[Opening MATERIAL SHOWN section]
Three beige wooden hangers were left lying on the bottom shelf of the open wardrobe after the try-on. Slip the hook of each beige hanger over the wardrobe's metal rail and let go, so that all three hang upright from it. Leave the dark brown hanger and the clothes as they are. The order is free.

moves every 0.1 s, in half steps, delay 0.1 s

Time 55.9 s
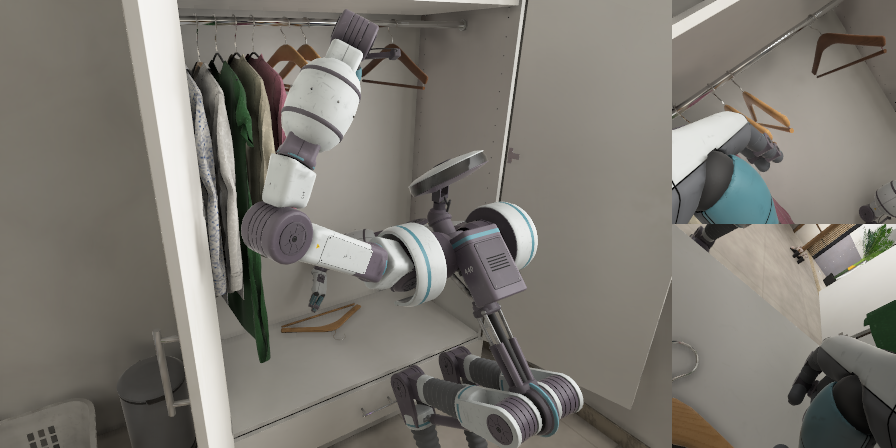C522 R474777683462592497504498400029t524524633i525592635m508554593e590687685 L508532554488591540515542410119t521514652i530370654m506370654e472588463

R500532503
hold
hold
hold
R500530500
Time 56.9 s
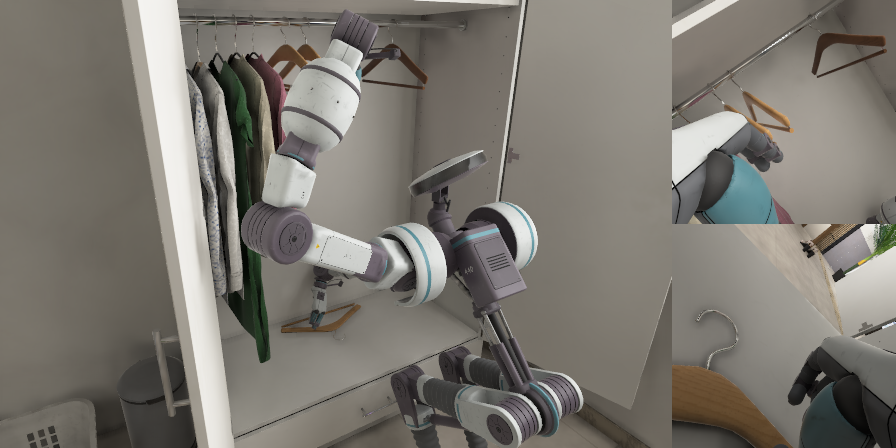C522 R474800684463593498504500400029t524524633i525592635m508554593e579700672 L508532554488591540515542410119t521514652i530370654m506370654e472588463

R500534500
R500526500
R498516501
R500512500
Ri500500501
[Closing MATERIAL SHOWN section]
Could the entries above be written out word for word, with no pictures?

Three beige wooden hangers were left lying on the bottom shelf of the open wardrobe after the try-on. Slip the hook of each beige hanger over the wardrobe's metal rail and let go, so that all three hang upright from it. Leave the dark brown hanger and the clothes as they are. The order is free.

moves every 0.1 s, in half steps, delay 0.1 s

Time 55.9 s
C522 R474777683462592497504498400029t524524633i525592635m508554593e590687685 L508532554488591540515542410119t521514652i530370654m506370654e472588463

R500532503
hold
hold
hold
R500530500
Time 56.9 s
C522 R474800684463593498504500400029t524524633i525592635m508554593e579700672 L508532554488591540515542410119t521514652i530370654m506370654e472588463

R500534500
R500526500
R498516501
R500512500
Ri500500501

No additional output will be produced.